A Downloader's Diary's Guide to the Smiths:
Bigmouths Strike Again
by Michael Tatum
Because the hyperactive British music industry covers such little
geographic ground, careers can often explode, burn, then smolder into
ash in alarming record time, which explains why this beloved
Manchester quartet could release four albums and ten standalone
singles in a mere four years, never chart a 45 higher than #10 in
their homeland, yet be missed so intensely after their breakup that
they've been offered millions of dollars to re-form for an afternoon
-- proposals they've shot down without exception. Choosing their
moniker precisely for its anonymity, the Smiths revolved around the
strangely glorious partnership of two opposites, forged when nonpareil
guitarist Johnny Marr (born John Maher) knocked on the door of
bohemian eccentric Stephen Morrissey (who would drop the Christian
name he hated soon enough) to play Leiber to his Stoller in May of
1982. Although the duo originally imagined themselves as songwriters
rather than performers, they soon rethought that strategy, and with
the addition of bass player Andy Rourke and drummer Mike Joyce --
both, like Marr and Morrissey, working class and of Irish ancestry --
the band came together in December of the same year.
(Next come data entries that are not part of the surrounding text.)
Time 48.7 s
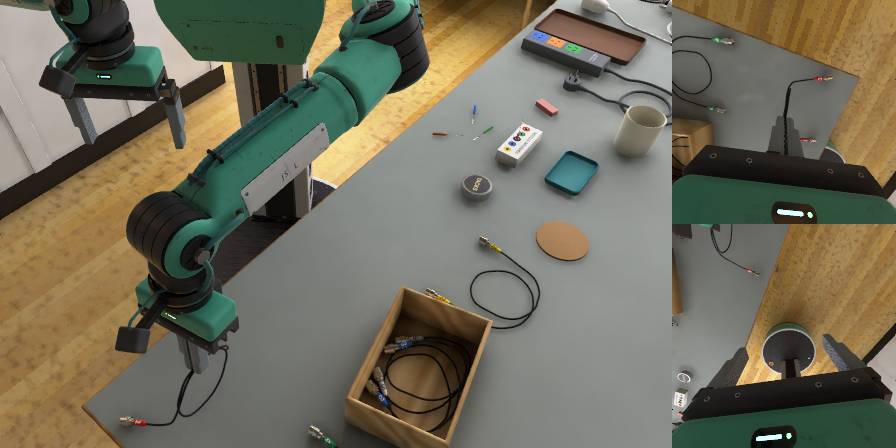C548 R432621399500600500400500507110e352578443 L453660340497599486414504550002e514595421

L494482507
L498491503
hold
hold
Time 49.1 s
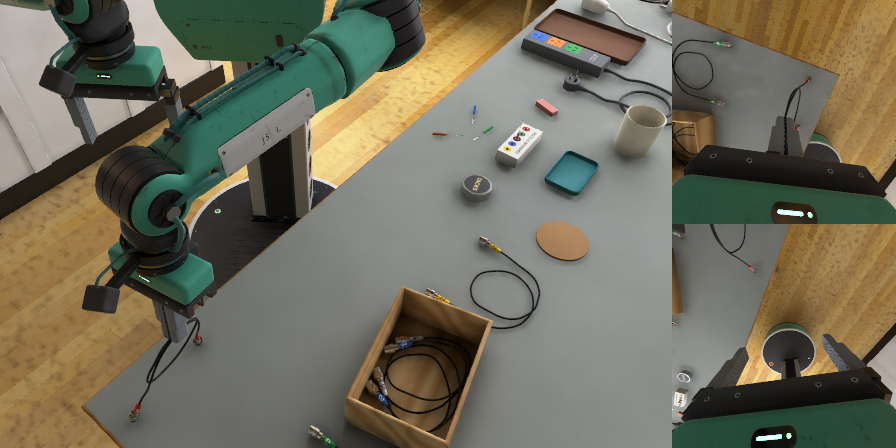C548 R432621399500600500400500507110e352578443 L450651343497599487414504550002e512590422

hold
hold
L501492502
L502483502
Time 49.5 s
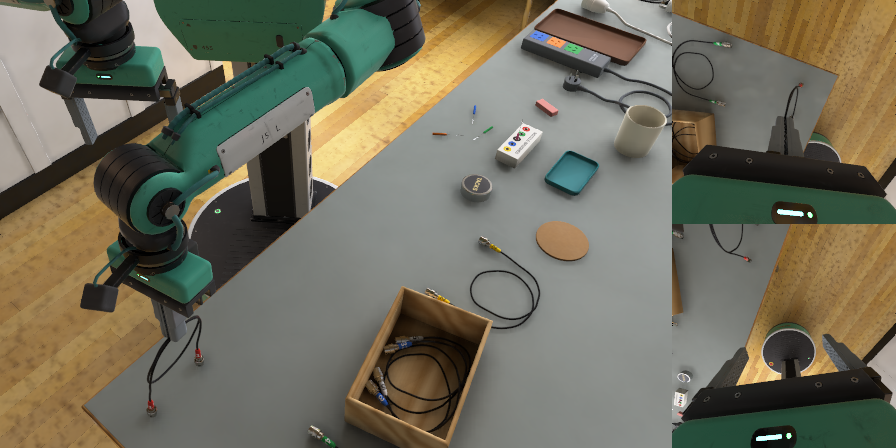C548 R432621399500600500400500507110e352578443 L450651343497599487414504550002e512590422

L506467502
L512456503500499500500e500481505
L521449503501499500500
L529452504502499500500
Despite their
collective professional inexperience, success arrived surprisingly
quickly: they released their debut single, the bewitching "Hand in
Glove," in May of '83, recorded four legendary sessions for John
Peel's radio show between May and August, while simultaneously hashing
out their debut album on Rough Trade (then the UK's preeminent indie
label) with Teardrop Explodes guitarist Troy Tate. But when
pro-producer John Porter worked magic on an interim single -- the
masterful comedy routine "This Charming Man," in which a "jumped-up
pantry boy who never knew his place" talks Morrissey's sexually
confused nerd-protagonist out of an ill-advised marriage -- Rough
Trade prexy Geoff Travis was impressed enough to ask Porter to salvage
the job everyone in the band's orbit thought Tate had botched. And how
did that turn out? That and more in this, A Downloader's Diary's
second full-artist exploration (the first was KISS).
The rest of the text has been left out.